- Mugshot of Johnson in August 2000
- Born: January 6, 1969 (age 57) Brooklyn, New York, U.S.
- Other names: "The Brooklyn Strangler" "The Williamsburg Strangler"
- Convictions: First degree murder Second degree murder (5 counts)
- Criminal penalty: Life imprisonment without parole

Details
- Victims: 5–6
- Span of crimes: August 26, 1999 – June 7, 2000
- Country: United States
- State: New York
- Date apprehended: August 5, 2000
- Imprisoned at: Wende Correctional Facility, Alden, New York

= Vincent Johnson =

American serial killer

Vincent Johnson (born January 6, 1969) is an American serial killer popularly known as The Brooklyn Strangler.

==Arrest==
Between the summers of 1999 and 2000, a series of murders of prostitutes in the Williamsburg and Bedford-Stuyvesant neighborhoods of Brooklyn led police to arrest a Brooklyn homeless man, one of roughly 30 known associates of sex workers in the area detained for questioning, on suspicion of the murders. However, DNA testing definitively excluded the man as the killer.

After he was cleared as a suspect, the man befriended the officers of the Brooklyn North Homicide Task Force who were working on the Brooklyn Strangler case. He told them of another homeless man in the area, with whom he frequently used crack cocaine, who seemed fixated on sadomasochistic sex. The man was subsequently able to identify this suspect, Vincent Johnson, 5 ft 3 in and 130 lb.

Johnson initially refused to provide a DNA sample to police, and denied knowing any of the women. However, one of the detectives had observed him spitting on the street, and Johnson's saliva was retrieved and given to the medical examiner for testing. Johnson's DNA matched that which was found on four of the victims.
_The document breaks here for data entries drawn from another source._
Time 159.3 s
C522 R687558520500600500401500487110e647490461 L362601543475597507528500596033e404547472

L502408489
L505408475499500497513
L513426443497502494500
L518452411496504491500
Johnson later confessed to the murders of five women: Patricia Sullivan, Rhonda Tucker, Joanne Feliciano, Vivian Caraballo, and Laura Nusser, all of whom had arrest records for prostitution and drug offenses and were themselves addicts. He remained a suspect in the murder of Katrina Niles, although, as of 2006, he continues to deny involvement in her death. Police consider it likely he had sex with at least three of his victims.

Johnson reportedly claimed he was acting out of hatred for his mother. Three of the victims—Caraballo, Feliciano, and Sullivan—were killed on Thursdays, and Rhonda Tucker probably was as well, although her body was discovered on a Saturday. According to Johnson, this deliberate fixation came about due to his loathing of his mother's one day off from work, always a Thursday.

Johnson admitted few, if any, feelings of guilt. Of Patricia Sullivan, he said, "I didn't see strangling her as doing something wrong at the time," although after killing his first victim, Laura Nusser, he said he reported feeling "sorry" and wanting to apologize to her family.

Each of the victims was strangled, apparently with whatever ligature was at hand: two with their own shoelaces, one with a drawstring from a pair of sweatpants, two with electrical wire, and one with what was probably a discarded piece of cloth. Johnson bound their bodies with the ligatures but did not attempt to hide them. The women were left where they were killed, two on rooftops and one in a vacant lot in roughly the same vicinity in Williamsburg, two in apartments in Bedford-Stuyvesant, and one in a utility room under the Williamsburg Bridge, where Johnson was known to have slept occasionally on a cot.

Johnson is currently serving a life sentence without parole at Wende Correctional Facility in Alden, New York. He pleaded guilty to one count of first degree murder and five counts of second degree murder to avoid a possible death sentence.

==Other media==
The pursuit of the Brooklyn Strangler and Johnson's subsequent arrest for the crimes were the subject of several episodes of the Court TV documentary series Brooklyn North.